Balance the train and test sets

munhouiani / Deep-Packet

Pytorch implementation of deep packet: a novel approach for encrypted traffic classification using deep learning

MIT License

183 stars 56 forks source link

Balance the train and test sets #24

Closed dimitrov89 closed 2 years ago

dimitrov89 commented 2 years ago

If we have almost the same amount of packets for every label, can we skip the undersampling? The question is how to have almost the same amount not only for the train set, but also for the test set?

munhouiani commented 2 years ago

If we have almost the same amount of packets for every label, can we skip the undersampling?

Yes

The question is how to have almost the same amount not only for the train set, but also for the test set?

I need your context on the reason why you want to do this.

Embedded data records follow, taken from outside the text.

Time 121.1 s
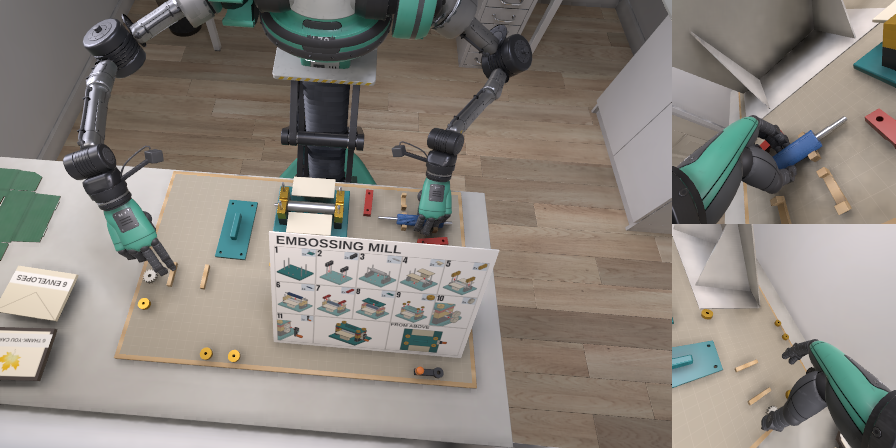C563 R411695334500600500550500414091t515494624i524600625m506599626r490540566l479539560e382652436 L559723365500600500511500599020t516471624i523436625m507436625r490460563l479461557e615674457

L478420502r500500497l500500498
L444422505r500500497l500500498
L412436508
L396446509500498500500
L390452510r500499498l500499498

dimitrov89 commented 2 years ago

The question is how to have almost the same amount not only for the train set, but also for the test set?

I need your context on the reason why you want to do this.

I have unbalanced set.

/application_classification/train.parquet
label count
  16761
  16761
  ...
/application_classification/test.parquet
label count
  57476
  4232

I have now around 15 labels (my own dataset for other application) and the test set is very unbalanced, from 4k to 57k. Doing an evaluation in this way is not precise I suppose.

munhouiani commented 2 years ago

I presume the distribution of your dataset (test set) is similar to your actual environment. So I would suggest you keep the exact distribution of the test set.

You can get the evaluation result for each individual label after the model is trained. E.g., what is the precision/recall of label 1, i.e. treating the rest of the data with other labels as the "negative sample" and the data with label 1 as the "positive samples". You should get the precision/recall for your label 1 data under such a setting. Repeat this for all labels. You will know how your model performs.